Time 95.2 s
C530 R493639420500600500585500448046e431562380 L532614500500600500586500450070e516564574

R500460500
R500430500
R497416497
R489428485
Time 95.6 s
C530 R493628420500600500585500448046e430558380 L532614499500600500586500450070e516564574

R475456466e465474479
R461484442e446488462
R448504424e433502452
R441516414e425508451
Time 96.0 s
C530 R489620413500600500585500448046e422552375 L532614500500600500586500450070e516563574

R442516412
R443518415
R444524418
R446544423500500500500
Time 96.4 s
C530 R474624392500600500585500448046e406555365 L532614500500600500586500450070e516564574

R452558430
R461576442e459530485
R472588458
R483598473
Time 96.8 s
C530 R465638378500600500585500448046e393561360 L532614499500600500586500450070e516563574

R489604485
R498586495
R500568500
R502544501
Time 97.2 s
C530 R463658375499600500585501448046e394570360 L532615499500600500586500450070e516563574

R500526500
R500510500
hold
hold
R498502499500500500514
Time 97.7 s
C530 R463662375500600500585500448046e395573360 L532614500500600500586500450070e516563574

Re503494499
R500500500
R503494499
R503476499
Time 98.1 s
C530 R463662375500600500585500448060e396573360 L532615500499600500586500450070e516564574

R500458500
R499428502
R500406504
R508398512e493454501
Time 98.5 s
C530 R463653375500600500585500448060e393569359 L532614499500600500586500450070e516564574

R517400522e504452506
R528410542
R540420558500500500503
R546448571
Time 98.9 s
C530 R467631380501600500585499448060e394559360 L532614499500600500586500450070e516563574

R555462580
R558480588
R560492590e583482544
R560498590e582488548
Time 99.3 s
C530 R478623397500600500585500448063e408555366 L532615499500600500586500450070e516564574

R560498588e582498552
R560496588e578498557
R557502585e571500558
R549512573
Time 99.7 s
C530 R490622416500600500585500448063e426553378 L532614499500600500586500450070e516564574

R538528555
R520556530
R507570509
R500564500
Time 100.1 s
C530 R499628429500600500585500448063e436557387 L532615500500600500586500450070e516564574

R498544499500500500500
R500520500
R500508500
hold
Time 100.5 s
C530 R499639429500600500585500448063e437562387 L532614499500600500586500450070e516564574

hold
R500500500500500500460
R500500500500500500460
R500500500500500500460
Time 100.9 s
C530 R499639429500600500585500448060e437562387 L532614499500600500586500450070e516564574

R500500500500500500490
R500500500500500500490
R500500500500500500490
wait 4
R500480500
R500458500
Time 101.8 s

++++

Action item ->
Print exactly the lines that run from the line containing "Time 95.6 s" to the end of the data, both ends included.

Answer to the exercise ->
Time 95.6 s
C530 R493628420500600500585500448046e430558380 L532614499500600500586500450070e516564574

R475456466e465474479
R461484442e446488462
R448504424e433502452
R441516414e425508451
Time 96.0 s
C530 R489620413500600500585500448046e422552375 L532614500500600500586500450070e516563574

R442516412
R443518415
R444524418
R446544423500500500500
Time 96.4 s
C530 R474624392500600500585500448046e406555365 L532614500500600500586500450070e516564574

R452558430
R461576442e459530485
R472588458
R483598473
Time 96.8 s
C530 R465638378500600500585500448046e393561360 L532614499500600500586500450070e516563574

R489604485
R498586495
R500568500
R502544501
Time 97.2 s
C530 R463658375499600500585501448046e394570360 L532615499500600500586500450070e516563574

R500526500
R500510500
hold
hold
R498502499500500500514
Time 97.7 s
C530 R463662375500600500585500448046e395573360 L532614500500600500586500450070e516563574

Re503494499
R500500500
R503494499
R503476499
Time 98.1 s
C530 R463662375500600500585500448060e396573360 L532615500499600500586500450070e516564574

R500458500
R499428502
R500406504
R508398512e493454501
Time 98.5 s
C530 R463653375500600500585500448060e393569359 L532614499500600500586500450070e516564574

R517400522e504452506
R528410542
R540420558500500500503
R546448571
Time 98.9 s
C530 R467631380501600500585499448060e394559360 L532614499500600500586500450070e516563574

R555462580
R558480588
R560492590e583482544
R560498590e582488548
Time 99.3 s
C530 R478623397500600500585500448063e408555366 L532615499500600500586500450070e516564574

R560498588e582498552
R560496588e578498557
R557502585e571500558
R549512573
Time 99.7 s
C530 R490622416500600500585500448063e426553378 L532614499500600500586500450070e516564574

R538528555
R520556530
R507570509
R500564500
Time 100.1 s
C530 R499628429500600500585500448063e436557387 L532615500500600500586500450070e516564574

R498544499500500500500
R500520500
R500508500
hold
Time 100.5 s
C530 R499639429500600500585500448063e437562387 L532614499500600500586500450070e516564574

hold
R500500500500500500460
R500500500500500500460
R500500500500500500460
Time 100.9 s
C530 R499639429500600500585500448060e437562387 L532614499500600500586500450070e516564574

R500500500500500500490
R500500500500500500490
R500500500500500500490
wait 4
R500480500
R500458500
Time 101.8 s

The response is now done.